Modeling Binary Data

Object-Role Modeling Workbook: Data Modeling Exercises using ORM and NORMA  eBooks & eLearning

Posted by AlenMiler at Dec. 25, 2015
Object-Role Modeling Workbook: Data Modeling Exercises using ORM and NORMA

Object-Role Modeling Workbook: Data Modeling Exercises using ORM and NORMA by Dr. Terry Halpin
English | Nov. 20, 2015 | ISBN: 1634621042 | 200 Pages | AZW3/PDF (conv) | 48.19 MB

Object-Role Modeling (ORM) is a fact-based approach to data modeling that expresses the information requirements of any business domain simply in terms of objects that play roles in relationships.
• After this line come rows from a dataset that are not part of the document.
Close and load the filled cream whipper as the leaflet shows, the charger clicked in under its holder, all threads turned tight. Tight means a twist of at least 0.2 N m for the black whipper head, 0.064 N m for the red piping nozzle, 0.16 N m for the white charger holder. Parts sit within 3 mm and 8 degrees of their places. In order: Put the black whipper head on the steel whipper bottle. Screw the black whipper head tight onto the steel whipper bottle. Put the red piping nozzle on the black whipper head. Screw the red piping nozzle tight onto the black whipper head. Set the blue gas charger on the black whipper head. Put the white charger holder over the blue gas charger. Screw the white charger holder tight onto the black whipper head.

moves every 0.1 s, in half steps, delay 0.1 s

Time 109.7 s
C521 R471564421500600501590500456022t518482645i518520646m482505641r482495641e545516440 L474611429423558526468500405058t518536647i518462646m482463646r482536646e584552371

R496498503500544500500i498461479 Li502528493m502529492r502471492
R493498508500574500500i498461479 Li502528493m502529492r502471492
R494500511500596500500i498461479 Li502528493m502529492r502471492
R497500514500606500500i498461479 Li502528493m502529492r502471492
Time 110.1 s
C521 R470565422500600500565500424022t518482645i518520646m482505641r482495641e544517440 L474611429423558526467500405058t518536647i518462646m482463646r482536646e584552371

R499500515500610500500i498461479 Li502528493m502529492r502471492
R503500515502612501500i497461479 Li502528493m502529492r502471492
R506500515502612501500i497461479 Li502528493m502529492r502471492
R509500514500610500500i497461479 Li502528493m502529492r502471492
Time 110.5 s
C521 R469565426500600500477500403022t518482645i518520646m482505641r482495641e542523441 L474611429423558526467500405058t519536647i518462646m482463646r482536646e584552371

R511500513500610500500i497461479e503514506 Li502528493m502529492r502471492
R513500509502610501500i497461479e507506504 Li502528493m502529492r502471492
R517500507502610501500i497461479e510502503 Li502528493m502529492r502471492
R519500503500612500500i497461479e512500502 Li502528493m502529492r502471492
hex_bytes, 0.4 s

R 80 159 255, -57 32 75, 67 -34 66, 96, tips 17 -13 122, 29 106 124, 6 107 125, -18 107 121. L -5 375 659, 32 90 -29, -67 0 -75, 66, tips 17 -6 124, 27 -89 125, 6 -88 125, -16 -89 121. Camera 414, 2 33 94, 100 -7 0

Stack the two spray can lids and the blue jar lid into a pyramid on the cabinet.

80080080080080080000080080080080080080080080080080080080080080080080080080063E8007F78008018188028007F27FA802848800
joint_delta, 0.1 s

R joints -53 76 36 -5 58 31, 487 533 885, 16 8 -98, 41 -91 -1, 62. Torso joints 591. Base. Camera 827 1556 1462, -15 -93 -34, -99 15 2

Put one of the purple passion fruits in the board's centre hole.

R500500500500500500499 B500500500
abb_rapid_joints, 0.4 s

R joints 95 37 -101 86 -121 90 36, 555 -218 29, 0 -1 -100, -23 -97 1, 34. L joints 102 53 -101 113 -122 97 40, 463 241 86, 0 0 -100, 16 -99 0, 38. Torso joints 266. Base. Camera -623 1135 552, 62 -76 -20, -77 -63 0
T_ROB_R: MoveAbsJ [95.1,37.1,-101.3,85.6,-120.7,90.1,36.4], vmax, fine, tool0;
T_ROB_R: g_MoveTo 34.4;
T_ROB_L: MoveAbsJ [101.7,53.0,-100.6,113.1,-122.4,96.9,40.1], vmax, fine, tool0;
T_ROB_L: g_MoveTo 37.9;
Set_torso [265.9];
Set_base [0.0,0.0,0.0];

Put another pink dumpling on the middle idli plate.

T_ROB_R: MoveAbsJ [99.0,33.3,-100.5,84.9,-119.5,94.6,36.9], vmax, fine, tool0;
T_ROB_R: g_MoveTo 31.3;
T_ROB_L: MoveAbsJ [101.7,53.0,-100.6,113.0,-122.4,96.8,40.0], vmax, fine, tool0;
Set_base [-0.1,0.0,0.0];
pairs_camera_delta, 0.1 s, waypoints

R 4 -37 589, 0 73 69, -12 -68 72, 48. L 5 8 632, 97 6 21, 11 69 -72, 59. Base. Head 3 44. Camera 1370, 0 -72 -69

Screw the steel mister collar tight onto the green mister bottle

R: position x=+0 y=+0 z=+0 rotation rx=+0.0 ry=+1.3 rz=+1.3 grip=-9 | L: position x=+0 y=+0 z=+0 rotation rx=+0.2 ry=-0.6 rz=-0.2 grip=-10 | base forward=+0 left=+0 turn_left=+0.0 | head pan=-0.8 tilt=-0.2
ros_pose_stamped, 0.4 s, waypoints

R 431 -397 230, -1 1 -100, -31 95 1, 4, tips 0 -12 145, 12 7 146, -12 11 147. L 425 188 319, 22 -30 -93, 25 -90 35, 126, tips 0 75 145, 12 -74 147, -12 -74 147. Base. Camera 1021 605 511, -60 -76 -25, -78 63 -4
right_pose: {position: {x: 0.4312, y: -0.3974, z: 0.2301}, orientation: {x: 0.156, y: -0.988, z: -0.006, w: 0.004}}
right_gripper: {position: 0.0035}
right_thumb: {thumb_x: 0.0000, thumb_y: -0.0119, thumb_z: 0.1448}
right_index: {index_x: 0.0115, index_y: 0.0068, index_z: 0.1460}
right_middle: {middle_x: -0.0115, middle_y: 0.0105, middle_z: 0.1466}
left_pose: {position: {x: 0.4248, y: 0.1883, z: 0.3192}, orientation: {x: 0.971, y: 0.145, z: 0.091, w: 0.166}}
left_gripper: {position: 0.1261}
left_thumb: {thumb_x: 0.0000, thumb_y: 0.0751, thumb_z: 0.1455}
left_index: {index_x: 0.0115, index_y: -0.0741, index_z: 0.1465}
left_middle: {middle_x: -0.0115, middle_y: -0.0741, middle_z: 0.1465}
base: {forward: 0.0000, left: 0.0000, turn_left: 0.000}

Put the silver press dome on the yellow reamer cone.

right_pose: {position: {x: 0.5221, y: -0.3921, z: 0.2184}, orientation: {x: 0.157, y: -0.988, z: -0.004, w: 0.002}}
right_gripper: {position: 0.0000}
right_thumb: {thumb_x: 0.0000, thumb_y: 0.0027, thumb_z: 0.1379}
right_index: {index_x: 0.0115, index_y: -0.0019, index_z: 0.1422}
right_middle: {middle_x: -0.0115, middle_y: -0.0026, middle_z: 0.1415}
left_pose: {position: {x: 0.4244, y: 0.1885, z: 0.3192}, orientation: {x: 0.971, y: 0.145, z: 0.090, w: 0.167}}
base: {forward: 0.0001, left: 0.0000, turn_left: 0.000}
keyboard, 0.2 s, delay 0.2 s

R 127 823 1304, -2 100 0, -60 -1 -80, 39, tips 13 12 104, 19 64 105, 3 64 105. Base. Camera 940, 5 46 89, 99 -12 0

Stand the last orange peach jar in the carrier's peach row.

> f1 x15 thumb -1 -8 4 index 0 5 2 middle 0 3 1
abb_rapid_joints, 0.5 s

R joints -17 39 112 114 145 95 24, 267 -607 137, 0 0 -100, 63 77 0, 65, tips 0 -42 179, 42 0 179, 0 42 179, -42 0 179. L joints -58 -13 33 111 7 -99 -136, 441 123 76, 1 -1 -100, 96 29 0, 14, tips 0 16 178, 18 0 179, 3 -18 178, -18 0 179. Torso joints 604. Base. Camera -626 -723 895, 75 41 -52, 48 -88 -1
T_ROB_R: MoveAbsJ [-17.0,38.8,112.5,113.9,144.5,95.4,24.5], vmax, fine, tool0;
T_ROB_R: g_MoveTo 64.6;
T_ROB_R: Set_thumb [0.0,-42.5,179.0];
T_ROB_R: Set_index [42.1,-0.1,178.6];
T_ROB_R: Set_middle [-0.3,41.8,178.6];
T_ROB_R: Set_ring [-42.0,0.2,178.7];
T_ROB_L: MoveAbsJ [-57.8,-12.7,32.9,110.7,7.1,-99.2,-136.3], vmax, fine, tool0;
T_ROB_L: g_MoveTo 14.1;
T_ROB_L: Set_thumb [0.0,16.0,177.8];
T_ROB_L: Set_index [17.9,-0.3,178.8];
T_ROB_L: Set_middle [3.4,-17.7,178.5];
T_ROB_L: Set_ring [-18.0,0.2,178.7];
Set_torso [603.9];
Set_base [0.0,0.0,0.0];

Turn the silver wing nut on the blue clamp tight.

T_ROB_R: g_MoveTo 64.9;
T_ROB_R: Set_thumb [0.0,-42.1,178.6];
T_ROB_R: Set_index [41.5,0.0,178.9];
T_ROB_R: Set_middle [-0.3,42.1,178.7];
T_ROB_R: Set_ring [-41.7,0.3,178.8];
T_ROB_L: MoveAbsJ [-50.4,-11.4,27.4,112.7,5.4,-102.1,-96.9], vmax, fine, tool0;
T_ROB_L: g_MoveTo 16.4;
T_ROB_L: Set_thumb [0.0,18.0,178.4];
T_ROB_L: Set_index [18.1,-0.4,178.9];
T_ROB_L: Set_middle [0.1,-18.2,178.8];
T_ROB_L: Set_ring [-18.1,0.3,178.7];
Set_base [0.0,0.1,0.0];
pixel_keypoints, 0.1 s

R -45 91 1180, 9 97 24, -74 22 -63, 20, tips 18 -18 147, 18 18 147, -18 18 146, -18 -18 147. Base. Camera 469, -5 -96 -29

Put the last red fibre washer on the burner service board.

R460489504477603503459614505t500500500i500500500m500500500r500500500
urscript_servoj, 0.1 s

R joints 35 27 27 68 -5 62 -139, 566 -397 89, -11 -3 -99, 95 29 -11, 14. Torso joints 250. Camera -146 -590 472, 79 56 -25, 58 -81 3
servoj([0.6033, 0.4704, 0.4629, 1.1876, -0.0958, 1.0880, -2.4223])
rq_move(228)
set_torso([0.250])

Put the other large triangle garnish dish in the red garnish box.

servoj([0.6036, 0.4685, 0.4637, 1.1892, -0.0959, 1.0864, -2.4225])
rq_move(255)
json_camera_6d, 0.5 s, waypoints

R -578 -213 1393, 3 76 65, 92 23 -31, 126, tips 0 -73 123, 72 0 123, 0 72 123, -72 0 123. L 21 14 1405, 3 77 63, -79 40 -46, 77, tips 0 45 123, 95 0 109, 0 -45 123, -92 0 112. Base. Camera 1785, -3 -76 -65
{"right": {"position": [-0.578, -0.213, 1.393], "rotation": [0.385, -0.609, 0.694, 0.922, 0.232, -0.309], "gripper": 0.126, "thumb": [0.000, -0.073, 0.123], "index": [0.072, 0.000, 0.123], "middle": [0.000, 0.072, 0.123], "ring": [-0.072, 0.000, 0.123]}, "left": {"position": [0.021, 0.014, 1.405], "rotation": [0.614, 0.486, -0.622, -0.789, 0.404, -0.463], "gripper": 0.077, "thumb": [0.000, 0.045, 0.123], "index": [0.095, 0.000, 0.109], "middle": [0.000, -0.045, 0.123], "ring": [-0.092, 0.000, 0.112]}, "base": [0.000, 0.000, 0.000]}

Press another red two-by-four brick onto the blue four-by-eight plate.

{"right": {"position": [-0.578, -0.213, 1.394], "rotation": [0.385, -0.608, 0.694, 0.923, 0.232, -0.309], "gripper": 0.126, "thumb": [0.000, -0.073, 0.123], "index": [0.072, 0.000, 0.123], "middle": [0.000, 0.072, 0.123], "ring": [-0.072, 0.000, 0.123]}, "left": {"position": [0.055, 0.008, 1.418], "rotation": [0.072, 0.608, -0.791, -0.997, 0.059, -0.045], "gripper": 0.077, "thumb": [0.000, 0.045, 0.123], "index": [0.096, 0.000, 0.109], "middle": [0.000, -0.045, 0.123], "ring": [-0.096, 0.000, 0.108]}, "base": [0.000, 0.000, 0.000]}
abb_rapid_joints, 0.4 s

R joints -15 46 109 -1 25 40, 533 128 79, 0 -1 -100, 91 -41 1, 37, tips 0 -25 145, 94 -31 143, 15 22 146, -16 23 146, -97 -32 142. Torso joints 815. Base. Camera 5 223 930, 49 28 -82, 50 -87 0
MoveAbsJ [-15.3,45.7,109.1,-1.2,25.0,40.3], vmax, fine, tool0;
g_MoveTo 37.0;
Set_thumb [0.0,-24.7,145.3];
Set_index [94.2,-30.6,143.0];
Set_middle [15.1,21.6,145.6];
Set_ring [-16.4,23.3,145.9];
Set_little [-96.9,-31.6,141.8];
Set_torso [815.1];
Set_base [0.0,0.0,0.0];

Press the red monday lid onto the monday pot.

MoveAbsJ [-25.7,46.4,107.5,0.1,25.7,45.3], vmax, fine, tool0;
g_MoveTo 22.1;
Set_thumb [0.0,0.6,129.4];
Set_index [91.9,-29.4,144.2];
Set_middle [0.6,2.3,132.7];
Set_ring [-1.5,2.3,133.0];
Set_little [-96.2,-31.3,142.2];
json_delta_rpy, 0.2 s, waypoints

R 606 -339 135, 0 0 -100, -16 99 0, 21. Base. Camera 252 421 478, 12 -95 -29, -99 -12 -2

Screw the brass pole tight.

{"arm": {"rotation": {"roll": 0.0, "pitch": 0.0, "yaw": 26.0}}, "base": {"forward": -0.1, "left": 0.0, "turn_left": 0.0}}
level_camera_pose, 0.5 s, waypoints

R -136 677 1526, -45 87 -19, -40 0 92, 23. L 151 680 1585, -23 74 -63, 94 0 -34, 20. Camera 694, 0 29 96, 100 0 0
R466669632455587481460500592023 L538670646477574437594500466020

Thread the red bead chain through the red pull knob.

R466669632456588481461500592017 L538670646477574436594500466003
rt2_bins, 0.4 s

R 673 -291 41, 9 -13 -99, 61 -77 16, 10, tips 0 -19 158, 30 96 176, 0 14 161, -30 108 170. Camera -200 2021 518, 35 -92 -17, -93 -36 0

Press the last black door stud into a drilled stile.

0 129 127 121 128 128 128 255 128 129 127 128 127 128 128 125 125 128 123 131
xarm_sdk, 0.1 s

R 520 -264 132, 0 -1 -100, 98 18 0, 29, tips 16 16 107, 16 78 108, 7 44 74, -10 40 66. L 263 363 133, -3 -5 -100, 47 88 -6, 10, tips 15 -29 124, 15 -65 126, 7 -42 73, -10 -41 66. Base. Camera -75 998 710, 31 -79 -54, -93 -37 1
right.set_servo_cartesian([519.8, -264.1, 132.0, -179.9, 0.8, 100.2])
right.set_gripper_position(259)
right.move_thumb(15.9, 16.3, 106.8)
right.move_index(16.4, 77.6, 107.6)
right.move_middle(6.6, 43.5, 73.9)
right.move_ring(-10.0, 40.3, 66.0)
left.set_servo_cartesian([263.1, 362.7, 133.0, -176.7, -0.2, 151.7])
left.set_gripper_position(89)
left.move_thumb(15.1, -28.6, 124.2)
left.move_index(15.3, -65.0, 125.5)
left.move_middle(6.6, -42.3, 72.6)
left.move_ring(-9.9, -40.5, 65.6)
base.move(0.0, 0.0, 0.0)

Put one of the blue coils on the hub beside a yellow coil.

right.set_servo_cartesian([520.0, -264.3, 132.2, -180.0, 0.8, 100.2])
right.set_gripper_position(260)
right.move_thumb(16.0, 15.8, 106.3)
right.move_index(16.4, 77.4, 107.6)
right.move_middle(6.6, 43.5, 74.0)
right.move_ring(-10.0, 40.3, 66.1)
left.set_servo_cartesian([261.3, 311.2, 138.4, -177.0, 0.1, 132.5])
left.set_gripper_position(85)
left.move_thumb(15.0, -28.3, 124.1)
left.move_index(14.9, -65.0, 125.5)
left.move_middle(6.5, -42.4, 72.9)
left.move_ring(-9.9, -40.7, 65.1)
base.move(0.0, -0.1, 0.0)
Modeling Binary Correlated Responses using SAS, SPSS and R  eBooks & eLearning

Posted by arundhati at Dec. 1, 2015
Modeling Binary Correlated Responses using SAS, SPSS and R

Jeffrey Wilson, Kent A. Lorenz, "Modeling Binary Correlated Responses using SAS, SPSS and R"
2015 | ISBN-10: 3319238043 | 400 pages | PDF | 4 MB
Meta-analysis of Binary Data Using Profile Likelihood (Chapman & Hall/CRC Interdisciplinary Statistics) by Dankmar Bohning

Meta-analysis of Binary Data Using Profile Likelihood (Chapman & Hall/CRC Interdisciplinary Statistics) by Dankmar Bohning
English | Mar 27, 2008 | ISBN: 1584886307 | 207 Pages | PDF | 1 MB

Providing reliable information on an intervention effect, meta-analysis is a powerful statistical tool for analyzing and combining results from individual studies.

Empirical Modeling and Data Analysis for Engineers and Applied Scientists  eBooks & eLearning

Posted by AvaxGenius at June 7, 2018
Empirical Modeling and Data Analysis for Engineers and Applied Scientists

Empirical Modeling and Data Analysis for Engineers and Applied Scientists By Scott A. Pardo
English | EPUB | 2016 | 255 Pages | ISBN : 3319327674 | 6.38 MB

This textbook teaches advanced undergraduate and first-year graduate students in Engineering and Applied Sciences to gather and analyze empirical observations (data) in order to aid in making design decisions.

Modeling with Data: Tools and Techniques for Scientific Computing (Repost)  eBooks & eLearning

Posted by step778 at Jan. 22, 2018
Modeling with Data: Tools and Techniques for Scientific Computing (Repost)

Ben Klemens, "Modeling with Data: Tools and Techniques for Scientific Computing"
2008 | pages: 471 | ISBN: 069113314X | PDF | 3,7 mb

Introduction to Prescriptive Modeling for Data Science  eBooks & eLearning

Posted by naag at July 25, 2017
Introduction to Prescriptive Modeling for Data Science

Introduction to Prescriptive Modeling for Data Science
MP4 | Video: AVC 1920x1080 | Audio: AAC 48KHz 2ch | Duration: 33M | 966 MB
Genre: eLearning | Language: English

Modeling Longitudinal Data  eBooks & eLearning

Posted by AvaxGenius at May 8, 2017
Modeling Longitudinal Data

Modeling Longitudinal Data By Robert E. Weiss
English | PDF | 2005 | 445 Pages | ISBN : 0387402713 | 3 MB

Longitudinal data are ubiquitous across Medicine, Public Health, Public Policy, Psychology, Political Science, Biology, Sociology and Education, yet many longitudinal data sets remain improperly analyzed. This book teaches the art and statistical science of modern longitudinal data analysis. The author emphasizes specifying, understanding, and interpreting longitudinal data models.

Binary Data Matrix Cube  Graphics

Posted by mposterz at May 3, 2017
Binary Data Matrix Cube

Binary Data Matrix Cube
MOV | 676 MB
Biomechanics of the Musculoskeletal System: Modeling of Data Uncertainty and Knowledge (repost)

Biomechanics of the Musculoskeletal System: Modeling of Data Uncertainty and Knowledge (FOCUS Series) by Tien Tua Dao and Marie-Christine Ho Ba Tho
English | 2014 | ISBN: 1848216025 | 176 pages | PDF | 3 MB

Empirical Modeling and Data Analysis for Engineers and Applied Scientists  eBooks & eLearning

Posted by naag at April 17, 2017
Empirical Modeling and Data Analysis for Engineers and Applied Scientists

Empirical Modeling and Data Analysis for Engineers and Applied Scientists by Scott Pardo
English | 25 July 2016 | ISBN: 3319327674 | 264 Pages | EPUB | 3.96 MB

This textbook teaches advanced undergraduate and first-year graduate students in Engineering and Applied Sciences to gather and analyze empirical observations (data) in order to aid in making design decisions.